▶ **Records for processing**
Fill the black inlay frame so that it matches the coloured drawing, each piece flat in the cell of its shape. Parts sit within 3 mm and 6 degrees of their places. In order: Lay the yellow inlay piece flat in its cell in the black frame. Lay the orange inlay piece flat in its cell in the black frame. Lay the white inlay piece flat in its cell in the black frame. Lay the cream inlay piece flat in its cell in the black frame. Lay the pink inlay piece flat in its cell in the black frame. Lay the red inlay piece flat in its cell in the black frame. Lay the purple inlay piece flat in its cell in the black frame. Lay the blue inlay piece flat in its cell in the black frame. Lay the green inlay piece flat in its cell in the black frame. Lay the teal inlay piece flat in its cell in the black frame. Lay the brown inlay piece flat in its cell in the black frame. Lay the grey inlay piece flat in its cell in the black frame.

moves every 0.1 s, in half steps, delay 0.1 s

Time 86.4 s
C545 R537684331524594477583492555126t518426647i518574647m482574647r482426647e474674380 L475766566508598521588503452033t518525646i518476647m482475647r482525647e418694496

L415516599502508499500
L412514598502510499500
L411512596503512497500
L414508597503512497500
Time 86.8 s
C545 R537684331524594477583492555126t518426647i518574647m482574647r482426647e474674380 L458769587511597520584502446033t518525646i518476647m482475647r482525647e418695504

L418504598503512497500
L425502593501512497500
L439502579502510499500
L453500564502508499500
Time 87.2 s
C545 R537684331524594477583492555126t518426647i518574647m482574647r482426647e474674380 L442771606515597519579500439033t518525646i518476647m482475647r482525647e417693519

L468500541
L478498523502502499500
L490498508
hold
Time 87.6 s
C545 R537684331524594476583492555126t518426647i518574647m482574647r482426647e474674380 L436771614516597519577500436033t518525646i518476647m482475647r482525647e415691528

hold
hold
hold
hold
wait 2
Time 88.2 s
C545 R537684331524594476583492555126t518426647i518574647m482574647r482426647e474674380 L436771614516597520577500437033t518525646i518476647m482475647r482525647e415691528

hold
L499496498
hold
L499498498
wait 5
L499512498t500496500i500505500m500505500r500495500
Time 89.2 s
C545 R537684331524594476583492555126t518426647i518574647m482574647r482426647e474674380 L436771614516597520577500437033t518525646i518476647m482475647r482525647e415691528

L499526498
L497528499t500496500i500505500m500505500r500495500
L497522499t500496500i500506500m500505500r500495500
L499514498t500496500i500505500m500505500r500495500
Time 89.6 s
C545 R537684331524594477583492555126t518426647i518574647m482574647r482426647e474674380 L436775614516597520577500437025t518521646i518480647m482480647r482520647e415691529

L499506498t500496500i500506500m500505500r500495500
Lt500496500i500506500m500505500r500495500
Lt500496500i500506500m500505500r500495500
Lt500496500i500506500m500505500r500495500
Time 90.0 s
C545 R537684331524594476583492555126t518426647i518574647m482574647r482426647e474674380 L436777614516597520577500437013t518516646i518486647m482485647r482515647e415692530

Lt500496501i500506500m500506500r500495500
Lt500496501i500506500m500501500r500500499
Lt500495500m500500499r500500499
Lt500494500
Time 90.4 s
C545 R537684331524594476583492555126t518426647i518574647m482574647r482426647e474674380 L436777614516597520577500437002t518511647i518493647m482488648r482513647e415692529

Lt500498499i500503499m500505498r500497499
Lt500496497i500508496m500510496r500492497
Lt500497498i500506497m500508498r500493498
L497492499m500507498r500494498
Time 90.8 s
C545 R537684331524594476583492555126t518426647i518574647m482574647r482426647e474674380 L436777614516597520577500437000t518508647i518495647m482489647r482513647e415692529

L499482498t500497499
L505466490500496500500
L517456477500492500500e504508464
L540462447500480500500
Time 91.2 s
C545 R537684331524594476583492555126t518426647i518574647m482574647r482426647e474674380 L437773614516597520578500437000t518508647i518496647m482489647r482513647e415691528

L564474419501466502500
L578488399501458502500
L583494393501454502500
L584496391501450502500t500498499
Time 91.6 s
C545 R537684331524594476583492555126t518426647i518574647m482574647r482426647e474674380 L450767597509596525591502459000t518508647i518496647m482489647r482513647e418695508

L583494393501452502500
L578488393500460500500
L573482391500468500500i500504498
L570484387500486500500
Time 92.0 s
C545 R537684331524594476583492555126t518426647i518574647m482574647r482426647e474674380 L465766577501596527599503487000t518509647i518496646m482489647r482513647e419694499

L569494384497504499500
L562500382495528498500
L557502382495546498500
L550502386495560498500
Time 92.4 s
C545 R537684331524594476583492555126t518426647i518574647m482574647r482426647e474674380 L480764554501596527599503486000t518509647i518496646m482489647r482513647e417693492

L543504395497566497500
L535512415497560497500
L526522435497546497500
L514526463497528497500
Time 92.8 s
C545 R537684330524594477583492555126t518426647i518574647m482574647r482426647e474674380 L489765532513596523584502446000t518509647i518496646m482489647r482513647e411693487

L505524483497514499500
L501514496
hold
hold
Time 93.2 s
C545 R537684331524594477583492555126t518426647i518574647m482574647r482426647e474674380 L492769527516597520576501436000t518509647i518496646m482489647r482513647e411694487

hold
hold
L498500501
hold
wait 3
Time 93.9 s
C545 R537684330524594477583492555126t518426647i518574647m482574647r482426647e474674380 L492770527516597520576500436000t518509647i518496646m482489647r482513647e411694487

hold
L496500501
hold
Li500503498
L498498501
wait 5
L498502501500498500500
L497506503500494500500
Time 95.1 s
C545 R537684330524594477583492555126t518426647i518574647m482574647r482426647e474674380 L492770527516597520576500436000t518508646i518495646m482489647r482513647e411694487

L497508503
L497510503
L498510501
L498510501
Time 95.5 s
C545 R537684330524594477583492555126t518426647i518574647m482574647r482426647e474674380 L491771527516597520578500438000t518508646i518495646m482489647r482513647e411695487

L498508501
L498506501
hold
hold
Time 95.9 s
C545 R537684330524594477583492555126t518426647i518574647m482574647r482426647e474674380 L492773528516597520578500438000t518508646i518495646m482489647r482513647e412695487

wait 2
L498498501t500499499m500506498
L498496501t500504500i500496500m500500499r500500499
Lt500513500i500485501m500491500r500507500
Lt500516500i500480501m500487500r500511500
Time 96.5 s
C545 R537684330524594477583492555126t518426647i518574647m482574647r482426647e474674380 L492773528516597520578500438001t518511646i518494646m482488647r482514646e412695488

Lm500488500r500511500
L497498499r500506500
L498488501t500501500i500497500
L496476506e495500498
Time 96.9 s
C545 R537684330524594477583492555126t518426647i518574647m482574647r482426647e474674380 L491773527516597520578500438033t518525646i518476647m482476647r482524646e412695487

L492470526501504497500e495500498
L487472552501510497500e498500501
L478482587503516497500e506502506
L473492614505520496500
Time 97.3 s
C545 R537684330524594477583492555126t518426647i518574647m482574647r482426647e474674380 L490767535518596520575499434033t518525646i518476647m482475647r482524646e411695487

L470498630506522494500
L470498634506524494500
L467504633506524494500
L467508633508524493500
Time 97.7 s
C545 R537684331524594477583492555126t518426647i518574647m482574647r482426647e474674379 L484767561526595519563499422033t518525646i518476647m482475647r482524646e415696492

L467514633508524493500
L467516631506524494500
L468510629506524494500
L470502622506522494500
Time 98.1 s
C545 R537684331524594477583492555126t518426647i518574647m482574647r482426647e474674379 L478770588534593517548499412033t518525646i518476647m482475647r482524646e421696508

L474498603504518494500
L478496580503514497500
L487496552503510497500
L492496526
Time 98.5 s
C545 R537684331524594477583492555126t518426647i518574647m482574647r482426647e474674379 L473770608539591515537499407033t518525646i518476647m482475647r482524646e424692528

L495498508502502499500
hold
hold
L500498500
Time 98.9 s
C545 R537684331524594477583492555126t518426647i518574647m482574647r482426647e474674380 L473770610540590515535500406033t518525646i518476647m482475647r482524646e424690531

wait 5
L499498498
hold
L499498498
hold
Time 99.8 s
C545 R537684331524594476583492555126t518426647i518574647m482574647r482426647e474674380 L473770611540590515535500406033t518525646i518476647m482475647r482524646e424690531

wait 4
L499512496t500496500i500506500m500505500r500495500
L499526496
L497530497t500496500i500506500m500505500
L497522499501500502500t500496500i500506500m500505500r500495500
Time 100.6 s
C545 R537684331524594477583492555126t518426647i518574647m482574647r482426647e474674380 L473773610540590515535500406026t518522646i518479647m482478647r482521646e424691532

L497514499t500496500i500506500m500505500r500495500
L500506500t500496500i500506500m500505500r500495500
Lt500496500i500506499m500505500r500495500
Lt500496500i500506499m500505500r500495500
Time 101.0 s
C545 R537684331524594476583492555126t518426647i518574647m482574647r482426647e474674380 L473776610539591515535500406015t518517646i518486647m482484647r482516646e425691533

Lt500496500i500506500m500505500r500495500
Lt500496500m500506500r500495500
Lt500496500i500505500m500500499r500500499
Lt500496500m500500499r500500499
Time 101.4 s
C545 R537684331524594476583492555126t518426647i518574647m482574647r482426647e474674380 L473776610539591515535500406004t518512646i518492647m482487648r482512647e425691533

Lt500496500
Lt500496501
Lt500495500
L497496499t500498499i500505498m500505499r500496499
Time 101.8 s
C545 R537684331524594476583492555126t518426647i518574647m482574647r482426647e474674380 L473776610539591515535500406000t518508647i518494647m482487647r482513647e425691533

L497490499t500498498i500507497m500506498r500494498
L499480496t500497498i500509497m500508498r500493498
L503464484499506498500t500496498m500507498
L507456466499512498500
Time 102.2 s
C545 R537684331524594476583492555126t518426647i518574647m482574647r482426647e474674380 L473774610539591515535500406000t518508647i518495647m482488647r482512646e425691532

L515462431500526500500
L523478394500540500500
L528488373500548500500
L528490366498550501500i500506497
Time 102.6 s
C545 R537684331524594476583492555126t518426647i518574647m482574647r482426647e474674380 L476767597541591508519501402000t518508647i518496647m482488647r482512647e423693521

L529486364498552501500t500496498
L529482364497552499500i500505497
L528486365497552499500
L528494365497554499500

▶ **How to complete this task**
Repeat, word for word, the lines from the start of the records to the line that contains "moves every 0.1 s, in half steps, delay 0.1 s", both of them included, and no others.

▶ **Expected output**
Fill the black inlay frame so that it matches the coloured drawing, each piece flat in the cell of its shape. Parts sit within 3 mm and 6 degrees of their places. In order: Lay the yellow inlay piece flat in its cell in the black frame. Lay the orange inlay piece flat in its cell in the black frame. Lay the white inlay piece flat in its cell in the black frame. Lay the cream inlay piece flat in its cell in the black frame. Lay the pink inlay piece flat in its cell in the black frame. Lay the red inlay piece flat in its cell in the black frame. Lay the purple inlay piece flat in its cell in the black frame. Lay the blue inlay piece flat in its cell in the black frame. Lay the green inlay piece flat in its cell in the black frame. Lay the teal inlay piece flat in its cell in the black frame. Lay the brown inlay piece flat in its cell in the black frame. Lay the grey inlay piece flat in its cell in the black frame.

moves every 0.1 s, in half steps, delay 0.1 s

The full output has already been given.